En este sentido, afirmó que el Gobierno es consciente de la "situación de angustia" que viven los ceutíes desde el inicio de la crisis y reiteró el compromiso del Ejecutivo con la Ciudad Autónoma.
El presidente fue especialmente contundente al definir lo ocurrido como "un ataque" y "una violación de la integridad territorial de España".
"Ceuta es una ciudad española y lo sucedido merece todo nuestro rechazo y toda nuestra condena", manifestó, extendiendo también su preocupación por la situación vivida en Melilla, aunque señaló que la crisis ha tenido una mayor dimensión en la ciudad ceutí.
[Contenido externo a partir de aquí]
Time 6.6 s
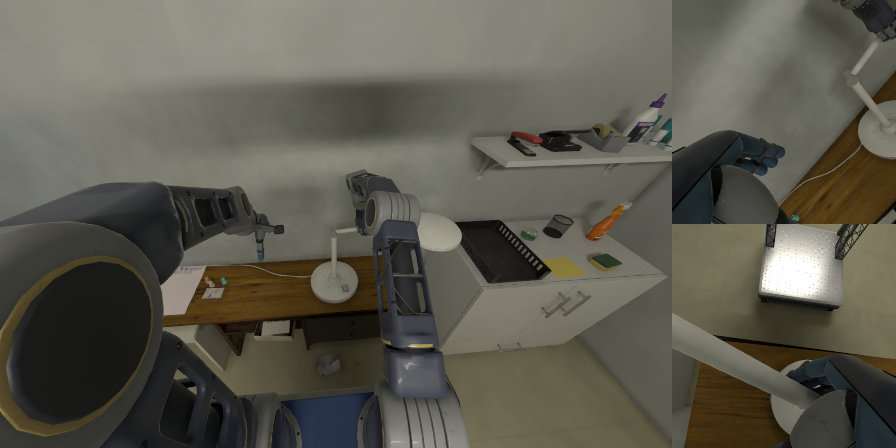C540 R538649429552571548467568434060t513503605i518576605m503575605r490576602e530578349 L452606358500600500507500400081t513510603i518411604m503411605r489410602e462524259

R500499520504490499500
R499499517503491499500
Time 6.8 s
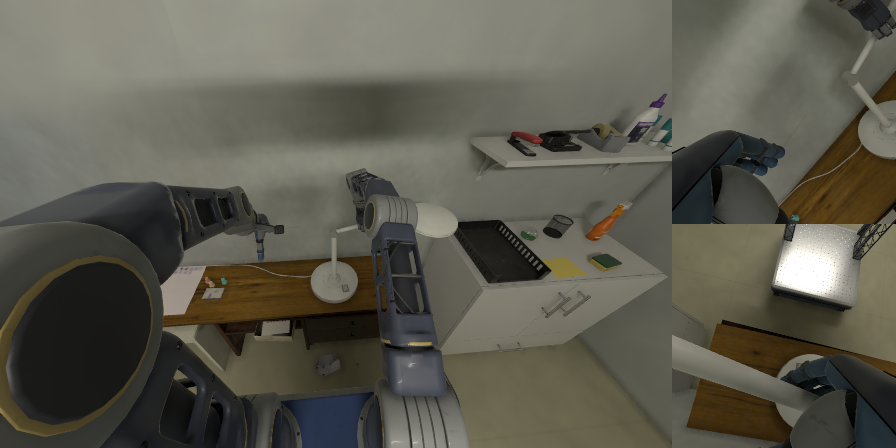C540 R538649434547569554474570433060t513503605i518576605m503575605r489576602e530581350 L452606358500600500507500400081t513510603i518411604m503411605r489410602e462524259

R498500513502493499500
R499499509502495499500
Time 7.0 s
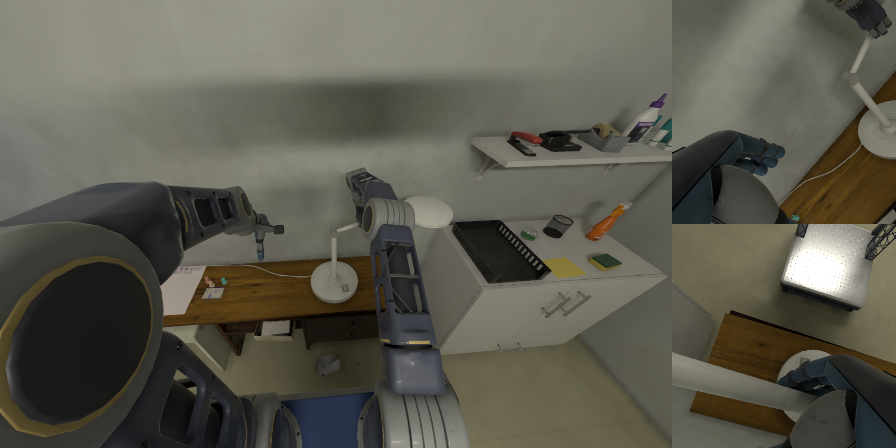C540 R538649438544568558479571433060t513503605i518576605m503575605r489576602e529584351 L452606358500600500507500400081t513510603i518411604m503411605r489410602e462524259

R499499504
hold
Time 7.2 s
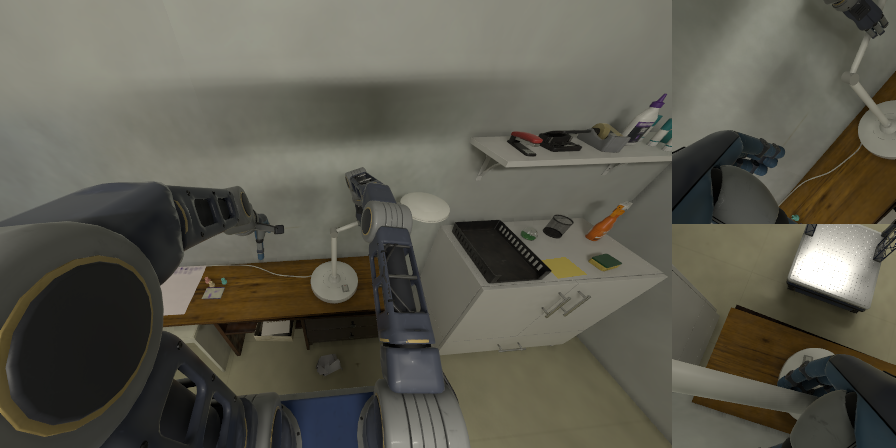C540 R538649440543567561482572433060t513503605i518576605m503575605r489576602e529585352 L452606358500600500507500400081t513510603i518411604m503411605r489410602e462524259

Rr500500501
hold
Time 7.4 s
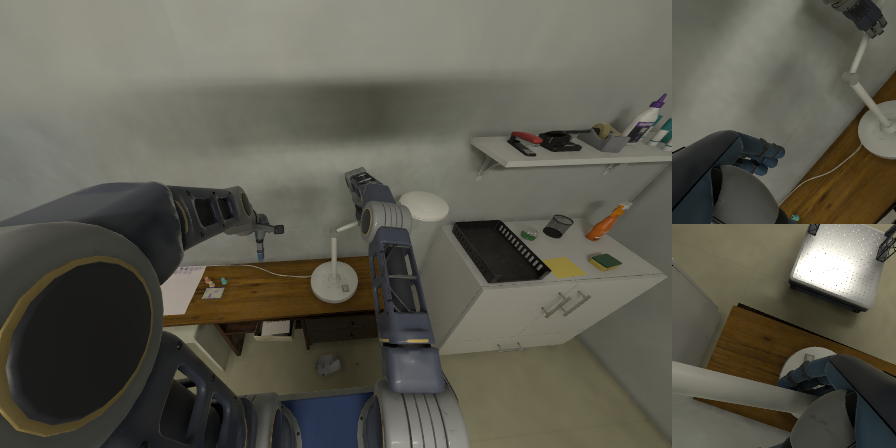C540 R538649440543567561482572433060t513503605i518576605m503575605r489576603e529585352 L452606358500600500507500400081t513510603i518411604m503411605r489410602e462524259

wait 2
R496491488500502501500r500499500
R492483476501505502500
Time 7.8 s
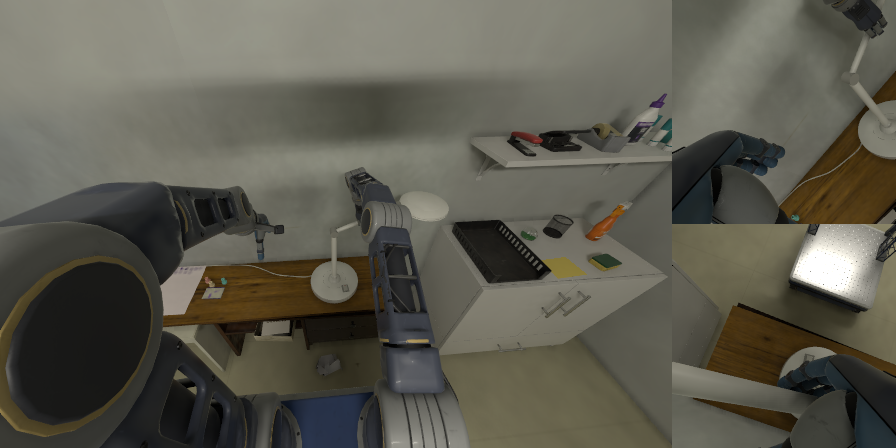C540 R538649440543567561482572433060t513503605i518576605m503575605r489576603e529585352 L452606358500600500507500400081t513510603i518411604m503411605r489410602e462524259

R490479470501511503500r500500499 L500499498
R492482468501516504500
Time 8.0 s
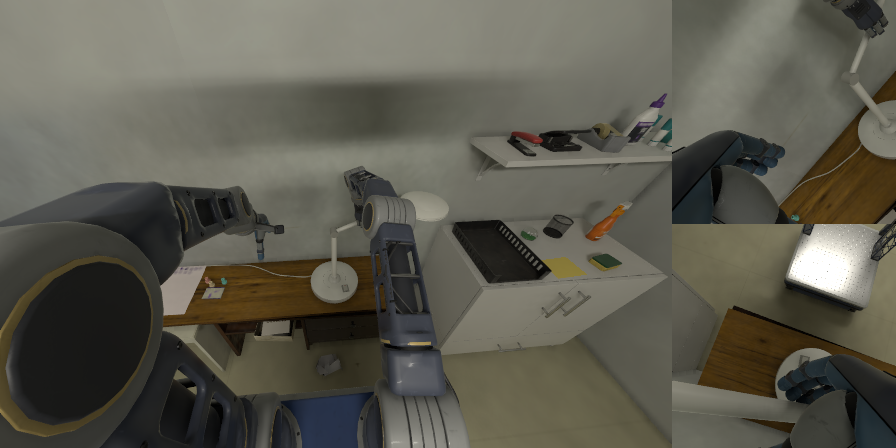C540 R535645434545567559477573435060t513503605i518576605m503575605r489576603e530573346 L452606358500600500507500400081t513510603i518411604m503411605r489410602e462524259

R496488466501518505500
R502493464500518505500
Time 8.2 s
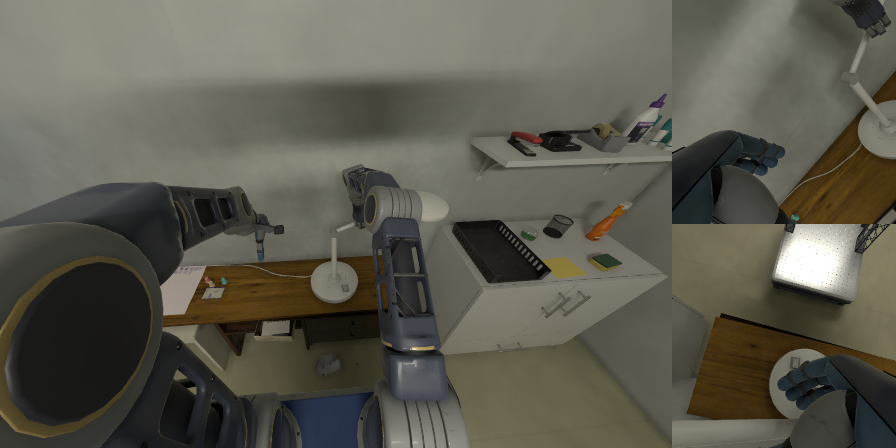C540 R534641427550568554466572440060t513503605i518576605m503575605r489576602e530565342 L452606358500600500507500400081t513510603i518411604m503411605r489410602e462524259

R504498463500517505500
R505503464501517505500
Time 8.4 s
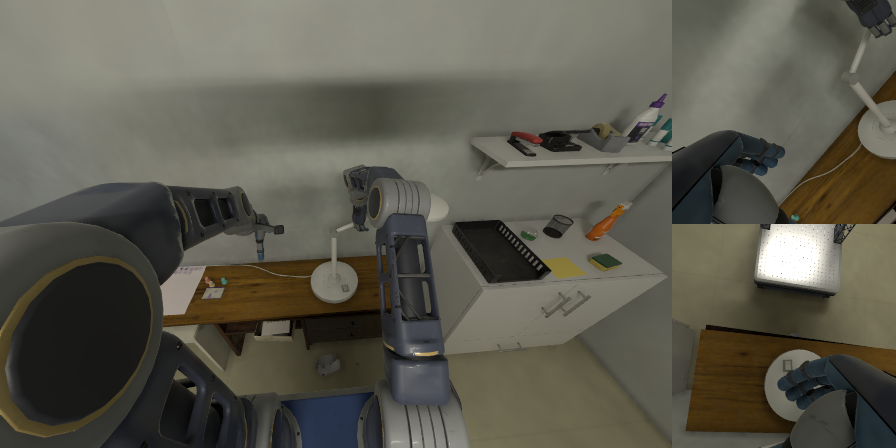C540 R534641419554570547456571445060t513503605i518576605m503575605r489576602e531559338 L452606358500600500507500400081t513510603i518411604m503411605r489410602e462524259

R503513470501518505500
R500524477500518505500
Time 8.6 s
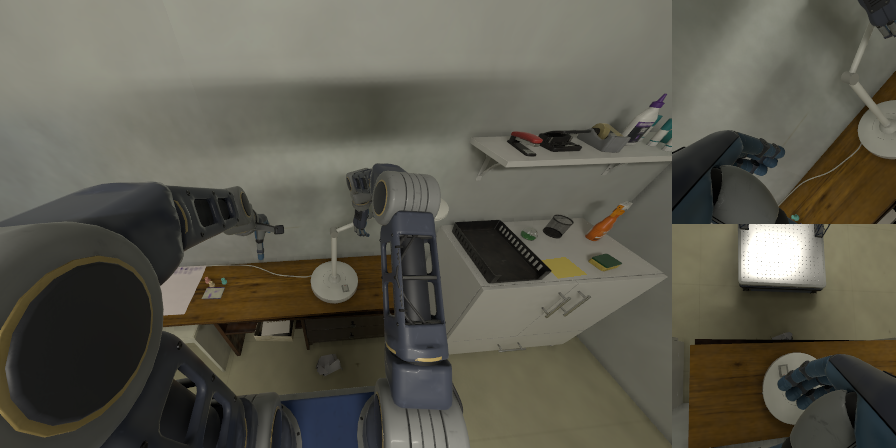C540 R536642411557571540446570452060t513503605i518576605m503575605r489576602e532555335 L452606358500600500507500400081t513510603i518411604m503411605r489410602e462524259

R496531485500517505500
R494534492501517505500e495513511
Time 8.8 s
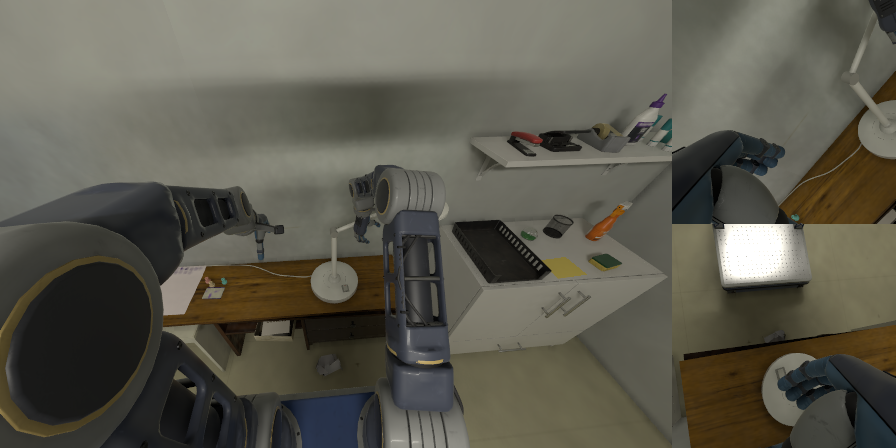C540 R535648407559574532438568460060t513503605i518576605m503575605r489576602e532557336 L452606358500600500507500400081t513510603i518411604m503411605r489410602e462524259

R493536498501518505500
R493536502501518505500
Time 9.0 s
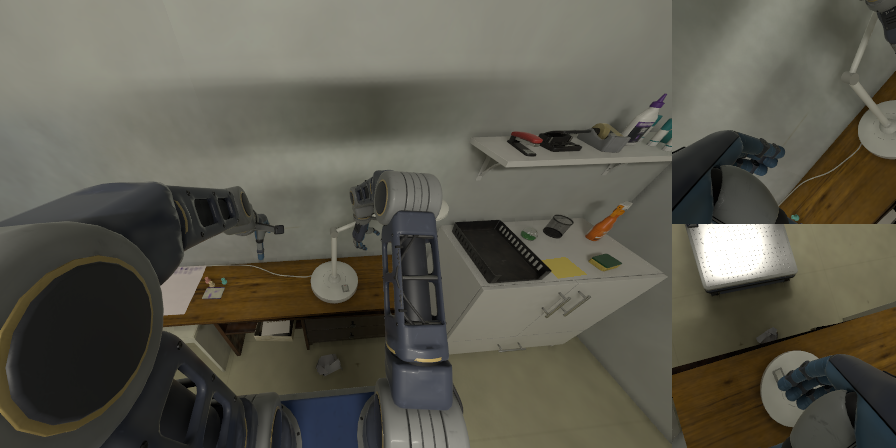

Durante su intervención, Sánchez anunció que el Gobierno reforzará todas las capacidades del Estado para garantizar la seguridad y la convivencia en Ceuta.
Recordó que durante los últimos años se ha incrementado en torno a un 10 % la plantilla de la Guardia Civil y de la Policía Nacional en la ciudad y confirmó el envío de unos 400 agentes adicionales, además del despliegue del Ejército de Tierra y de medios de la Armada.
El jefe del Ejecutivo sostuvo que el objetivo es mantener una presencia reforzada en calles y puntos sensibles de la ciudad para ofrecer tranquilidad a la población mientras se normaliza la situación.
Asimismo, destacó que el actual Gobierno ha realizado importantes inversiones en Ceuta y defendió que ningún otro Ejecutivo había destinado tantos recursos estatales a la ciudad.
En relación con el origen de la crisis, Sánchez atribuyó la llegada masiva de inmigrantes irregulares a la interpretación que, según afirmó, las mafias dedicadas al tráfico de personas han realizado de una reciente sentencia del Tribunal Supremo sobre las devoluciones en frontera.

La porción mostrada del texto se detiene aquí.